Findings – Reparation Cost Recovery

While this discrete issue is not the focus of this post, a quick acknowledgment is given to the matter of which law determines the principle of subrogation; Mapfre saying Spanish law, the respondents saying English law. Parties agreed that the answer to this hung on the proper interpretation of article 19 of Rome II.

The issue was dealt with swiftly. A literal reading of article 19 of Rome II, taken step-by-step, was set out, the crux being that Ms Sedgwick’s contract with her insurer was governed by English law. It was therefore found that it is under English law that her insurer had a duty to satisfy her claim, and consequently English law governs the recovery of these sums. Ms Sedgwick was correct to claim in her own name.  

Comment

This judgment provides a security blanket for claimants who have obtained injuries in Spain and are pursuing damages through the English courts; they can have assurance that they will not find themselves worse off because of a technicality of where the money ‘comes from’, be it conventional damages or interest, because they have pursued their losses in the English rather than Spanish courts.

Beyond claims originating from accidents in Spain, the ramification of this judgment extends to cases pursued under Rome II more broadly. While not a definitive determination that, in cases outside Spain, interest is always a matter of substance, this judgment has clarified that interest can be brought within the scope of Rome II. On a country-by-country basis there may be argument to be had that the system of awarding interest is distinguishable from Spain, but it appears the starting point is that interest is a matter of substance.

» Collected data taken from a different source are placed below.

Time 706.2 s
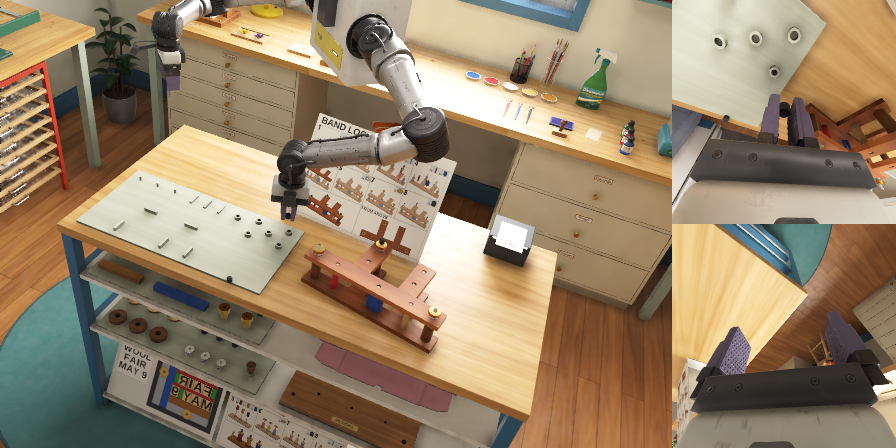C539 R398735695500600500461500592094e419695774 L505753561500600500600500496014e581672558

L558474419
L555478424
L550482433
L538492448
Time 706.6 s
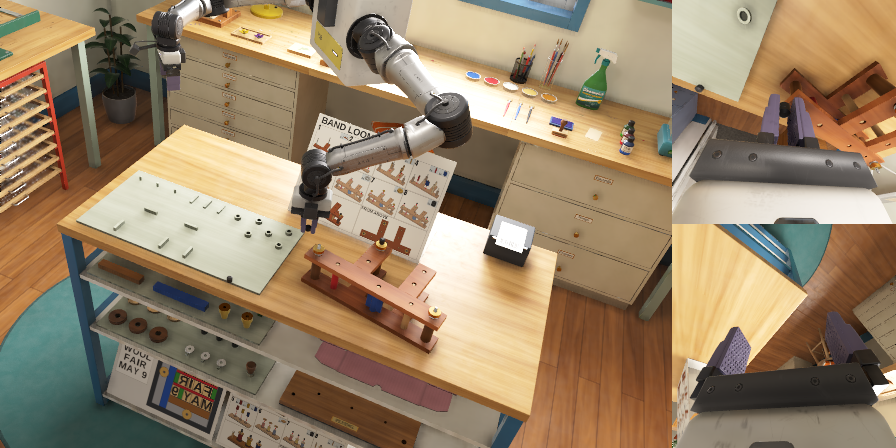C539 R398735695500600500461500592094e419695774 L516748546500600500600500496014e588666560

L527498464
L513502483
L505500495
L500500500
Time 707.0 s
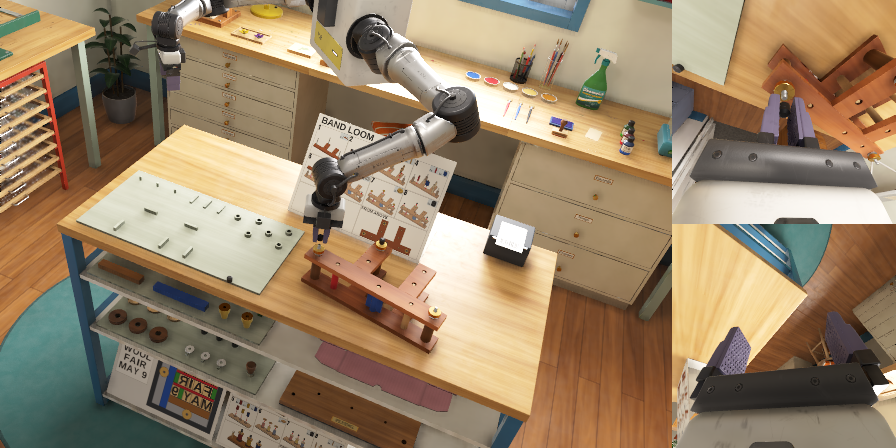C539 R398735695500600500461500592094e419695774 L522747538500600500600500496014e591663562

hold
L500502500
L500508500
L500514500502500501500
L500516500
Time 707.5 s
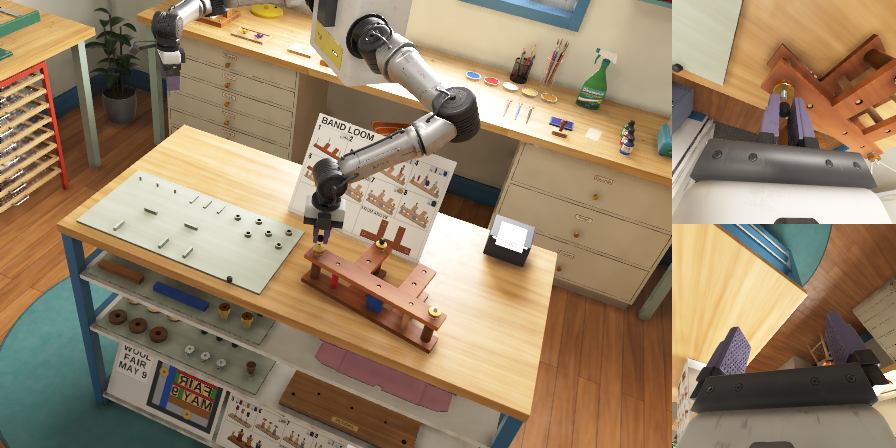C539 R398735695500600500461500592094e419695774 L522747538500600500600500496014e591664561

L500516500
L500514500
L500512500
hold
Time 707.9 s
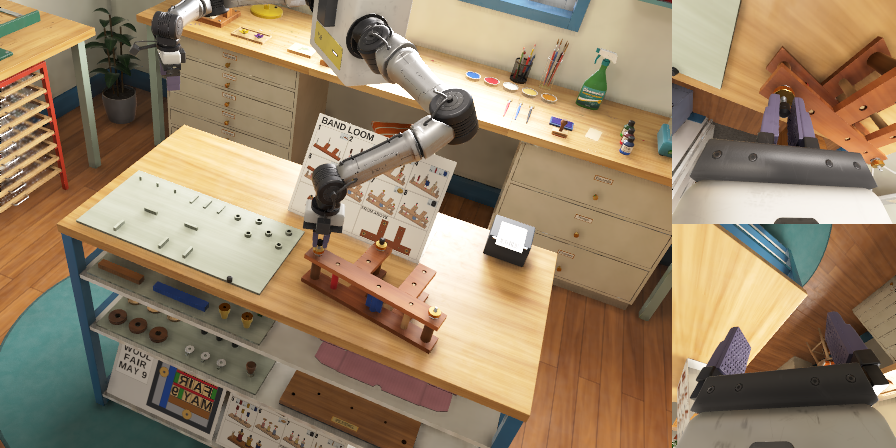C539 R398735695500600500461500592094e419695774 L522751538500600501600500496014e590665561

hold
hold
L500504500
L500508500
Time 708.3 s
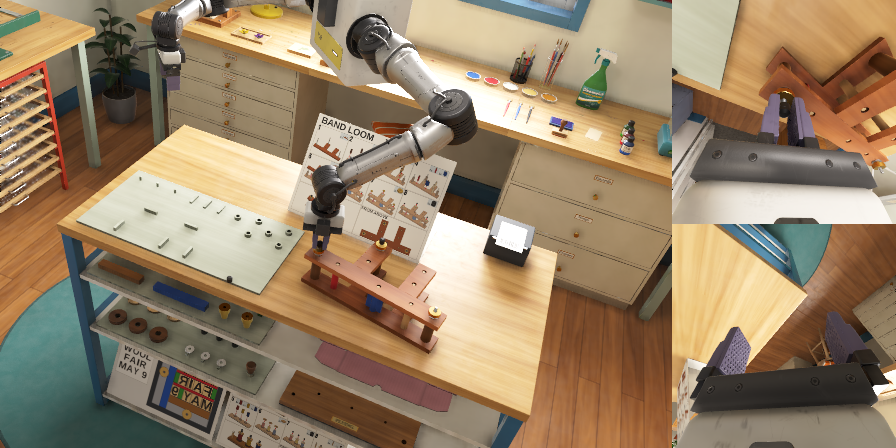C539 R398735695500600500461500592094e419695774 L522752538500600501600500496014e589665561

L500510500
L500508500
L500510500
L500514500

In any event, any argument to distinguish a case from this judgment in relation to issue 1 will, arguably, be largely academic. What this judgment has confirmed, and brought back into the spotlight, is the availability of judicial discretion under section 35A of the Senior Courts Act 1981 or section 69 of the County Courts Act 1984, as per Maher. The implication of this is that even if a defendant were to distinguish themselves from this case on issue 1, claimants still have the safeguard of this judgment in respect of issue 2. While this may be of interest to the lawyers, the practical impact for the parties is that, be it through reliance on this judgment in respect of issue 1, issue 2, or both, claimants pursing claims under Rome II likely have the interest provisions of the law of substance available to them.

As a final note, Lord Justice Dingemans at [67] noted that “whether it is appropriate to award extra interest under Part 36, when an insurer has been ordered to pay interest under Act 50/1980, involves a separate exercise of discretion.” How this discretion should be exercised remains a live argument for Defendants to make in appropriate cases.